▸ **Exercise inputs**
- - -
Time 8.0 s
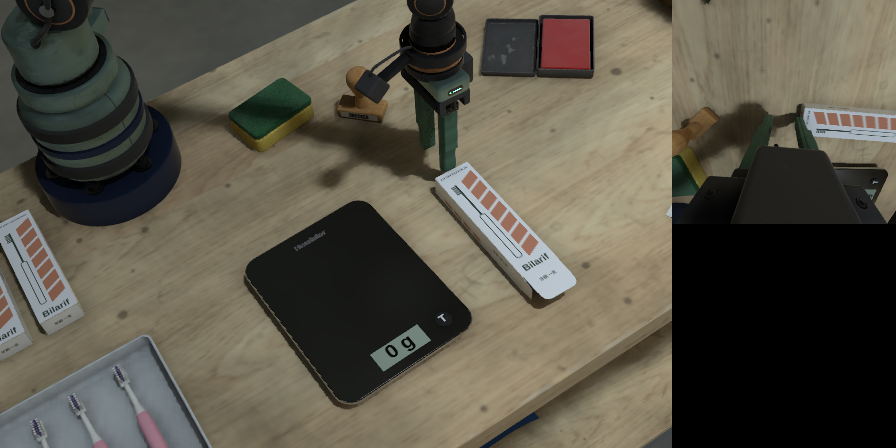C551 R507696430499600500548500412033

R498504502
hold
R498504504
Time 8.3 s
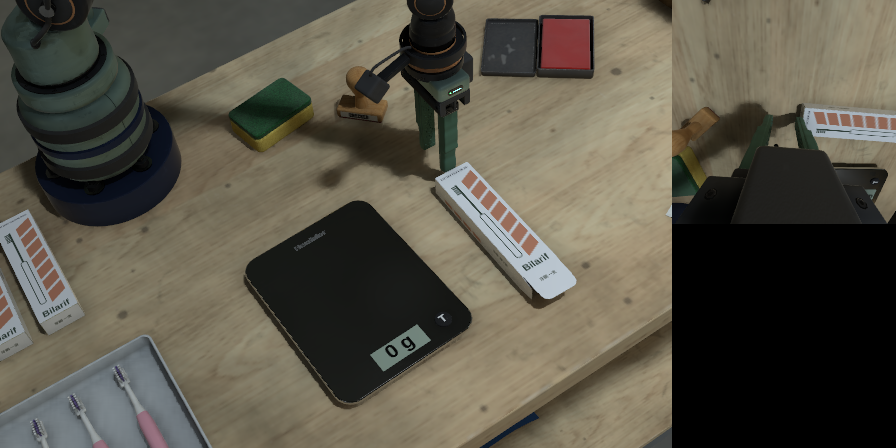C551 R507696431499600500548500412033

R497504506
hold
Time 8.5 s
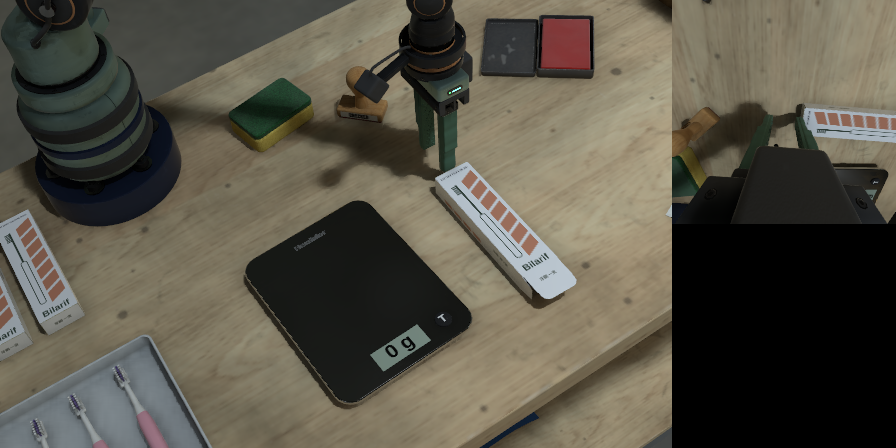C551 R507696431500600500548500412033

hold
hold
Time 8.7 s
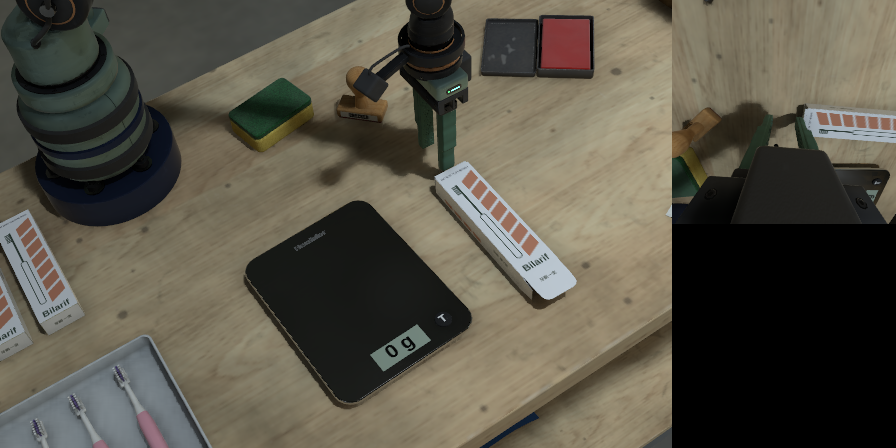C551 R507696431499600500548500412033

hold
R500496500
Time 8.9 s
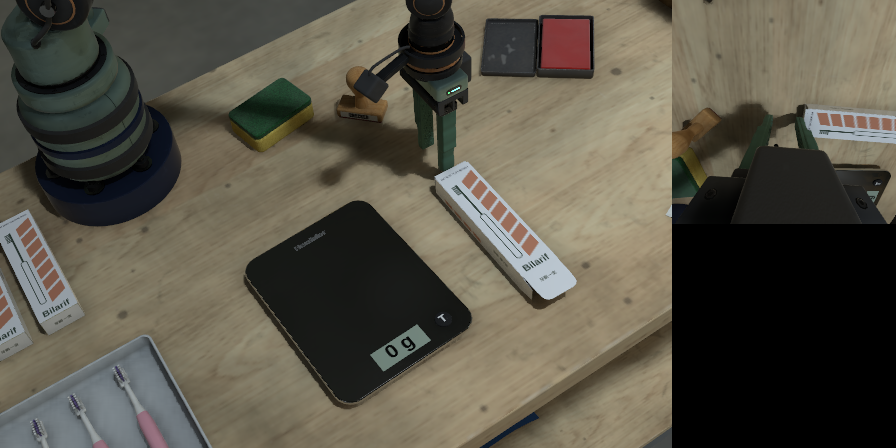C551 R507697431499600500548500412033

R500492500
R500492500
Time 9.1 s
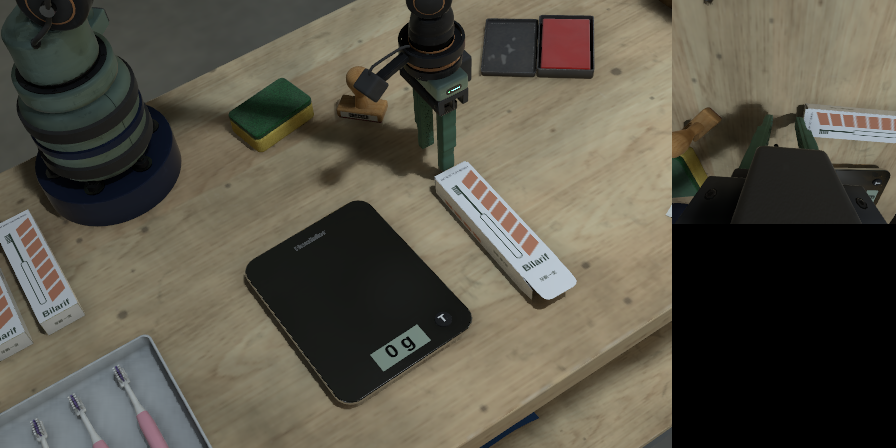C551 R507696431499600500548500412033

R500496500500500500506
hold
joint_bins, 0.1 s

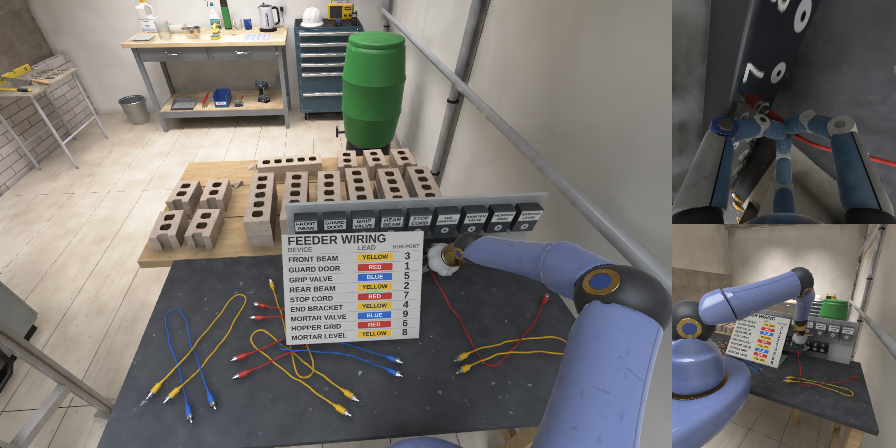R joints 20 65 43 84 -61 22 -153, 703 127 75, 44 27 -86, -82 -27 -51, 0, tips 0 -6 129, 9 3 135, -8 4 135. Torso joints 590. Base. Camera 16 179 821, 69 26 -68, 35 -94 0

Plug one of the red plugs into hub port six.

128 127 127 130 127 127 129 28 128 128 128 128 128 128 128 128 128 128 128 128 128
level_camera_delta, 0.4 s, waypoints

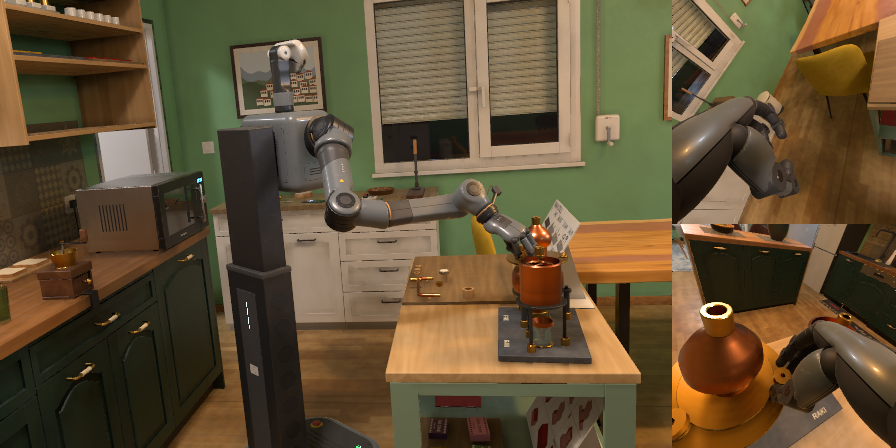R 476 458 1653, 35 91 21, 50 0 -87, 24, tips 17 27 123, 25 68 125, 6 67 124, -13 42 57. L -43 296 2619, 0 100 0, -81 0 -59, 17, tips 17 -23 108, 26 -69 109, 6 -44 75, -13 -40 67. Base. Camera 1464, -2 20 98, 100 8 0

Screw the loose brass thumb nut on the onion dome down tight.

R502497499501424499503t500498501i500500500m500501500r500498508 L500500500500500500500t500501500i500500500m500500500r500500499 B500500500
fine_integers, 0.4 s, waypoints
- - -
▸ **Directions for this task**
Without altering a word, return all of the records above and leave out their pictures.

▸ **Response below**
Time 8.0 s
C551 R507696430499600500548500412033

R498504502
hold
R498504504
Time 8.3 s
C551 R507696431499600500548500412033

R497504506
hold
Time 8.5 s
C551 R507696431500600500548500412033

hold
hold
Time 8.7 s
C551 R507696431499600500548500412033

hold
R500496500
Time 8.9 s
C551 R507697431499600500548500412033

R500492500
R500492500
Time 9.1 s
C551 R507696431499600500548500412033

R500496500500500500506
hold
joint_bins, 0.1 s

R joints 20 65 43 84 -61 22 -153, 703 127 75, 44 27 -86, -82 -27 -51, 0, tips 0 -6 129, 9 3 135, -8 4 135. Torso joints 590. Base. Camera 16 179 821, 69 26 -68, 35 -94 0

Plug one of the red plugs into hub port six.

128 127 127 130 127 127 129 28 128 128 128 128 128 128 128 128 128 128 128 128 128
level_camera_delta, 0.4 s, waypoints

R 476 458 1653, 35 91 21, 50 0 -87, 24, tips 17 27 123, 25 68 125, 6 67 124, -13 42 57. L -43 296 2619, 0 100 0, -81 0 -59, 17, tips 17 -23 108, 26 -69 109, 6 -44 75, -13 -40 67. Base. Camera 1464, -2 20 98, 100 8 0

Screw the loose brass thumb nut on the onion dome down tight.

R502497499501424499503t500498501i500500500m500501500r500498508 L500500500500500500500t500501500i500500500m500500500r500500499 B500500500
fine_integers, 0.4 s, waypoints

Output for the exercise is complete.